Re: [RFCv2 1/6] mm: introduce MADV_COLD

From: Michal Hocko
Date: Mon Jun 03 2019 - 16:36:27 EST


On Mon 03-06-19 13:27:17, Johannes Weiner wrote:
> On Mon, Jun 03, 2019 at 09:16:07AM +0200, Michal Hocko wrote:
> > On Fri 31-05-19 23:34:07, Minchan Kim wrote:
> > > On Fri, May 31, 2019 at 04:03:32PM +0200, Michal Hocko wrote:
> > > > On Fri 31-05-19 22:39:04, Minchan Kim wrote:
> > > > > On Fri, May 31, 2019 at 10:47:52AM +0200, Michal Hocko wrote:
> > > > > > On Fri 31-05-19 15:43:08, Minchan Kim wrote:
> > > > > > > When a process expects no accesses to a certain memory range, it could
> > > > > > > give a hint to kernel that the pages can be reclaimed when memory pressure
> > > > > > > happens but data should be preserved for future use. This could reduce
> > > > > > > workingset eviction so it ends up increasing performance.
> > > > > > >
> > > > > > > This patch introduces the new MADV_COLD hint to madvise(2) syscall.
> > > > > > > MADV_COLD can be used by a process to mark a memory range as not expected
> > > > > > > to be used in the near future. The hint can help kernel in deciding which
> > > > > > > pages to evict early during memory pressure.
> > > > > > >
> > > > > > > Internally, it works via deactivating pages from active list to inactive's
> > > > > > > head if the page is private because inactive list could be full of
> > > > > > > used-once pages which are first candidate for the reclaiming and that's a
> > > > > > > reason why MADV_FREE move pages to head of inactive LRU list. Therefore,
> > > > > > > if the memory pressure happens, they will be reclaimed earlier than other
> > > > > > > active pages unless there is no access until the time.
> > > > > >
> > > > > > [I am intentionally not looking at the implementation because below
> > > > > > points should be clear from the changelog - sorry about nagging ;)]
> > > > > >
> > > > > > What kind of pages can be deactivated? Anonymous/File backed.
> > > > > > Private/shared? If shared, are there any restrictions?
> > > > >
> > > > > Both file and private pages could be deactived from each active LRU
> > > > > to each inactive LRU if the page has one map_count. In other words,
> > > > >
> > > > > if (page_mapcount(page) <= 1)
> > > > > deactivate_page(page);
> > > >
> > > > Why do we restrict to pages that are single mapped?
> > >
> > > Because page table in one of process shared the page would have access bit
> > > so finally we couldn't reclaim the page.

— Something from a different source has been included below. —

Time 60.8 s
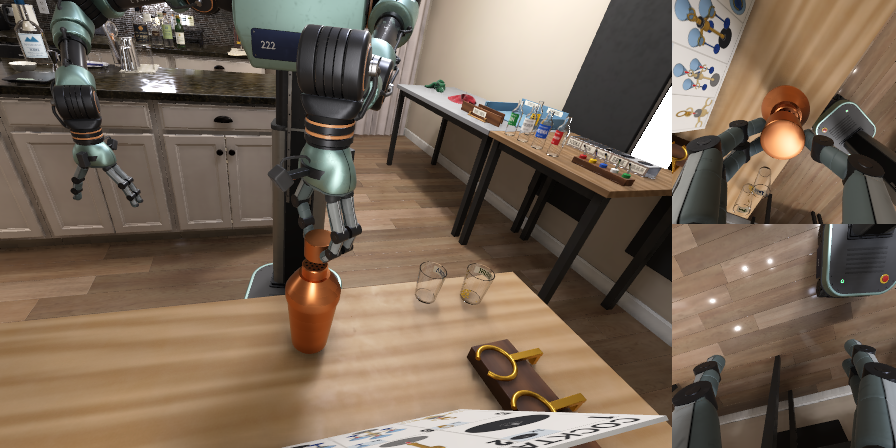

The more process it is shared,
> > > the more fail to reclaim.
> >
> > So what? In other words why should it be restricted solely based on the
> > map count. I can see a reason to restrict based on the access
> > permissions because we do not want to simplify all sorts of side channel
> > attacks but memory reclaim is capable of reclaiming shared pages and so
> > far I haven't heard any sound argument why madvise should skip those.
> > Again if there are any reasons, then document them in the changelog.
>
> I think it makes sense. It could be explained, but it also follows
> established madvise semantics, and I'm not sure it's necessarily
> Minchan's job to re-iterate those.
>
> Sharing isn't exactly transparent to userspace. The kernel does COW,
> ksm etc. When you madvise, you can really only speak for your own
> reference to that memory - "*I* am not using this."
>
> This is in line with other madvise calls: MADV_DONTNEED clears the
> local page table entries and drops the corresponding references, so
> shared pages won't get freed. MADV_FREE clears the pte dirty bit and
> also has explicit mapcount checks before clearing PG_dirty, so again
> shared pages don't get freed.

Right, being consistent with other madvise syscalls is certainly a way
to go. And I am not pushing one way or another, I just want this to be
documented with a reasoning behind. Consistency is certainly an argument
to use.

On the other hand these non-destructive madvise operations are quite
different and the shared policy might differ as a result as well. We are
aging objects rather than destroying them after all. Being able to age
a pagecache with a sufficient privileges sounds like a useful usecase to
me. In other words you are able to cause the same effect indirectly
without the madvise operation so it kinda makes sense to allow it in a
more sophisticated way.

That being said, madvise is just a _hint_ and the kernel will be always
free to ignore it so the future implementation might change so we can
start simple and consistent with existing MADV_$FOO operations now and
extend later on. But let's document the intention in the changelog and
make the decision clear. I am sorry to be so anal about this but I have
seen so many ad-hoc policies that were undocumented and it was so hard
to guess when revisiting later on and make some sense of it.
--
Michal Hocko
SUSE Labs